I want my soul, heart and joy to be free.

-Anyone who reads this know I am simply stating my feelings and this is not intended to hurt anyone however if it does and a moderator deems it necessary to pull, I do encourage it.  I don't want to fan any flames here I just want to express my emotions.

© Copyright 2004 Kellie M. Cantrell - All Rights Reserved
HopelessRomanticGuy
Member
since 2001-08-17
Posts 495
LI, New York
1 posted 2004-11-29 01:09 PM


quote:
The stones she throws are weak,
and the words so strong.
and pain is stabbing at me like a sword.



Hey Kellie,
          We poets of all people, it seems, are most affected by words.  I guess we're just open to verbal and literary communication, be it positive or otherwise.  And I know I can't speak for everyone, but self expression is what I believe PiP is all about.  You should feel free to express yourself here, and not have too fear flames.  You are most certainly an excellent poet and I believe everyone here will have the utmost respect for what you have to say - I KNOW I do, - be it light or bent toward the darker side of life.  Besides, as far as I can see, you've done nothing to offend.  I see naught but a beautiful poem, written by a girl with much spirit.

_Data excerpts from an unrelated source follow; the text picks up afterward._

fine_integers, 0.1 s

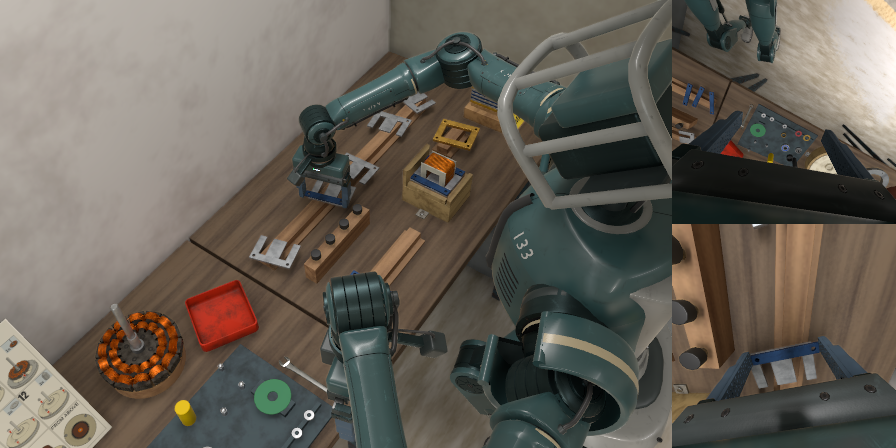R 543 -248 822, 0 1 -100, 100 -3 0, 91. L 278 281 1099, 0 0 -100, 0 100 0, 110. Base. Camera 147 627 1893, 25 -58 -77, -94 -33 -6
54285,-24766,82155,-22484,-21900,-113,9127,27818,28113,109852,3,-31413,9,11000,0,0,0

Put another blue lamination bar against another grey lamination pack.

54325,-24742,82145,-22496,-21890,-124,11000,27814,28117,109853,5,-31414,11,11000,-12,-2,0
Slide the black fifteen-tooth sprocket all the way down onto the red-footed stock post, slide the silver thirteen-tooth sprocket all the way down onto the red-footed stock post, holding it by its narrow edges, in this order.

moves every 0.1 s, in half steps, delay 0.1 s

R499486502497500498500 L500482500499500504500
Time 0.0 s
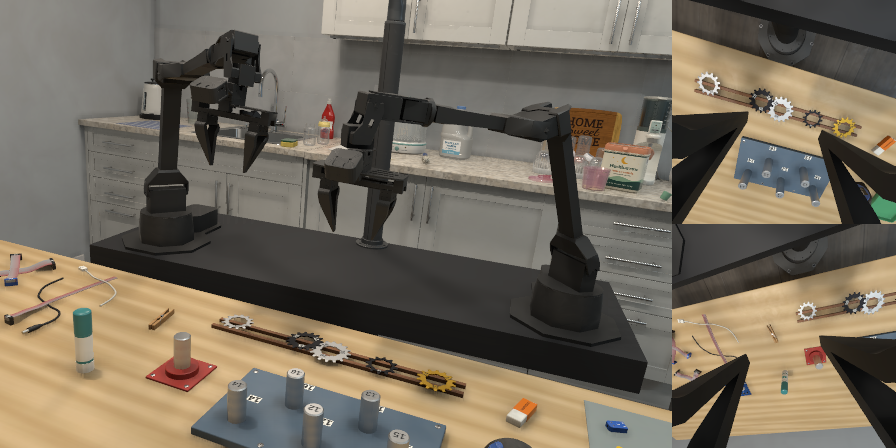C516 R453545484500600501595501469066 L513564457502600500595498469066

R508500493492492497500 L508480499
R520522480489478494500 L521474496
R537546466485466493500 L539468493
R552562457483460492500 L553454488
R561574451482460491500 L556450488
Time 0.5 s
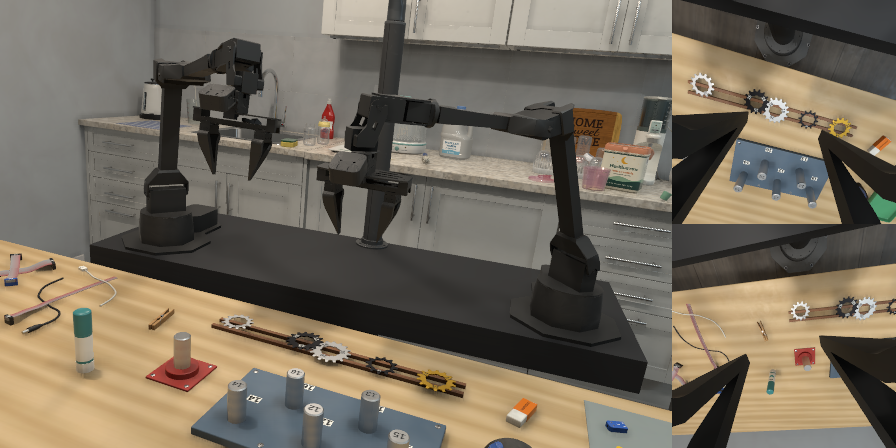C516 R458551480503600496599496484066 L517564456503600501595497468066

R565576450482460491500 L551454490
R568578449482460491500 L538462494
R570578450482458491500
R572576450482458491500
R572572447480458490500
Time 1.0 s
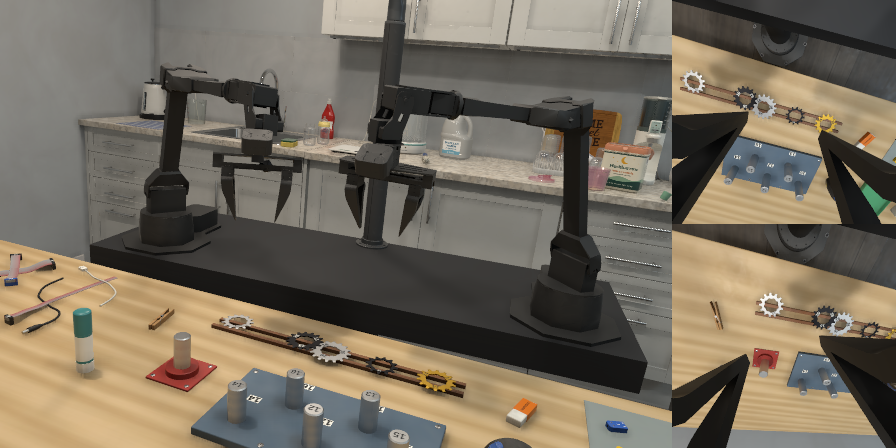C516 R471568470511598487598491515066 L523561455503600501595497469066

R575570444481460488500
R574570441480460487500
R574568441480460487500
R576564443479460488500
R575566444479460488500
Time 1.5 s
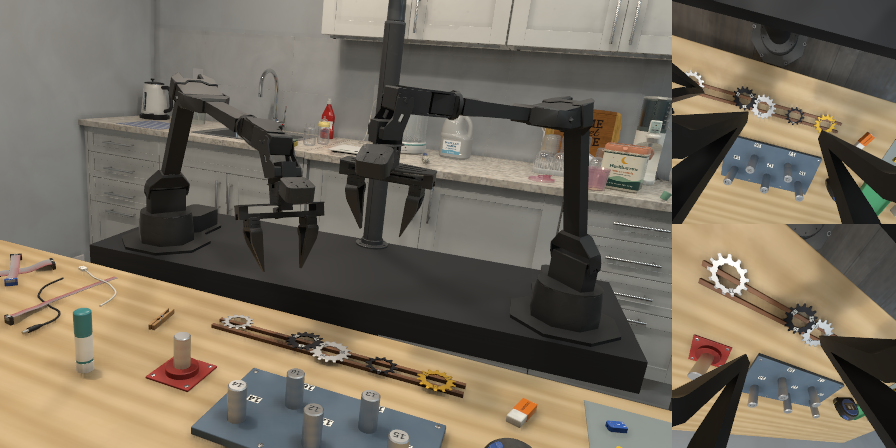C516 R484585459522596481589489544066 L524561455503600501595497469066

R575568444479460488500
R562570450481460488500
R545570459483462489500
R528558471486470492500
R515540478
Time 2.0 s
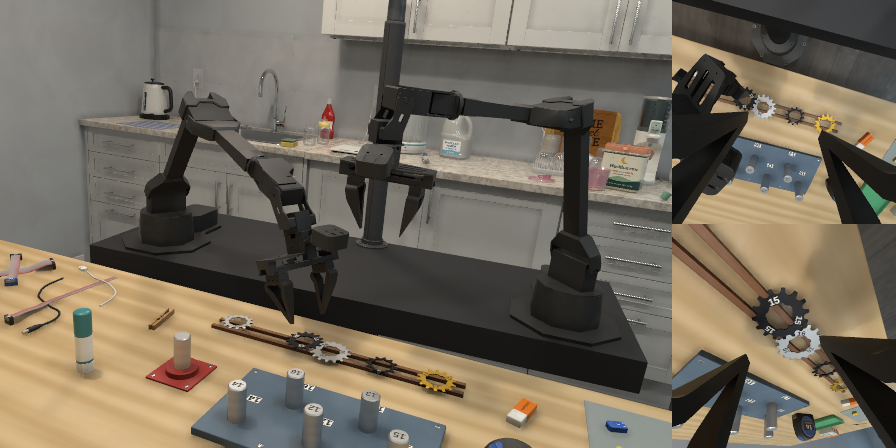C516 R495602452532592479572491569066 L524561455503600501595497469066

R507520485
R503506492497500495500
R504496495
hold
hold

                                -Rich

Winamp Is Playing:
"Burn (Acoustic)"
Mad At Gravity
Mad At Gravity

"I'm burning in the heavens,
and I'm drowning in a hell.
And my soul is in a coma
and none of my friends can tell,"
  ~Take Me~ Papa Roach

Kellie_Cantrell
Senior Member
since 2002-05-22
Posts 1667
New York
2 posted 2004-11-29 01:14 PM


Thanks
~DreamChild~
Senior Member
since 2001-04-23
Posts 544
in your dreams
3 posted 2004-11-30 10:28 AM


you always write such powerful pieces.

punkrockerrobin
Deputy Moderator 5 ToursDeputy Moderator 1 TourDeputy Moderator 1 TourDeputy Moderator 1 TourDeputy Moderator 1 Tour
Senior Member
since 2001-05-15
Posts 1180
Sparks, NV
4 posted 2004-12-01 07:21 AM


girl i need lessons from you! hahahahaha the words and the style always so powerful. groove on sista!
robin

hi my name is robin and i am addicted to poetry and men!
"and we'll all float on ok....." - modest mouse
aim - reklesabandnrckr

*Alli4000*
Deputy Moderator 10 Tours
Member Elite
since 2004-03-21
Posts 3188
The World of Poetry
5 posted 2004-12-01 06:29 PM


Enjoyed this one Kellie...emotional.
And no, there is no need to pull it.

~Alli~

*:.AIM = Alli4000.:*
Don’t cry because it’s over, smile because it happened...

~DreamChild~
Senior Member
since 2001-04-23
Posts 544
in your dreams
6 posted 2004-12-11 08:08 PM


a new look at this one in a more revealing light... this is an excellent work.

you can have your air back now.


Kellie_Cantrell
Senior Member
since 2002-05-22
Posts 1667
New York
7 posted 2004-12-12 02:47 AM


Hey Dream... I have my air.. you didn't take it. This isn't about you.